I recently was on the listing side of two wonderful, "very Berkeley" Arts & Crafts homes in North Berkeley. Neither of them had classic floor plans, but both had tremendous amounts of original wood and wonderful period details, multiple fireplaces, updated kitchens and larger than normal lot sizes. With a bit of planning and prompting, our local paper featured these homes in the Real Estate sections during their marketing period. That special marketing, an individual website for each property with lots of photos, plus marketing to a specialized group of Arts & Crafts and period home buffs, resulted in huge attendance at the open houses.

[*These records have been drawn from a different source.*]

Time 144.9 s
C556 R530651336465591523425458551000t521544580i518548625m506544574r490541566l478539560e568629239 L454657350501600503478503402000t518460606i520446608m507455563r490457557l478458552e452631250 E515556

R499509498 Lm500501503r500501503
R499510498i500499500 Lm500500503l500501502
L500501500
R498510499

One was priced well IMHO, based on the comments I received from agents (though numerous buyers thought it was priced too high). The sellers had followed my advice on price, as well as on presentation. The property was vacant and staged in a manner that fit the home. This home also had spectacular views, both of Mt. Tam and Marin and also a direct view of SF. We received four offers, and it closed $150K above list price.
The second home was priced a wee bit high, again IMHO. That price was driven by the financial situation of the sellers. They also continued to live in the home, but did pack away many of their possession. Though I welcomed more than 300 people during two Sunday open homes, that property received two offers, and went just $1K above list. Interestingly, that home closed today at $1.4M, in an ALL CASH sale. Until quite recently it would have been rare indeed to see cash sales at such a high amount. But as jumbo loans become more difficult to acquire, especially in a timely fashion, we’ve seen more cash sales in Berkeley in the high end.
One obviously cannot determine a trend from just these two examples. But from my experience of living and working in North Berkeley for many years, I know that the differences in behavior were somewhat predictable. Now more than ever, buyers are very sensitive to prices that they perceive to be too high, even if by only a small percentage. They also are intolerant now of deferred maintenance or even a lack of updating that they would feel to be required. Two or three years ago buyers were much more forgiving of these aspects. Buyers have read so many stories about it’s being a buyers’ market, and they want it to be so. In North Berkeley right now, the special properties are still very much in demand, and the inventory of such properties is low. As I write this, there is one new listing at just over $2M, and five listings at $1.2M or higher that have been on the market for at least three weeks. What a great opportunity for brave sellers who are willing to trust their agents and the data, rather than listening to the prevaling news of doom and gloom!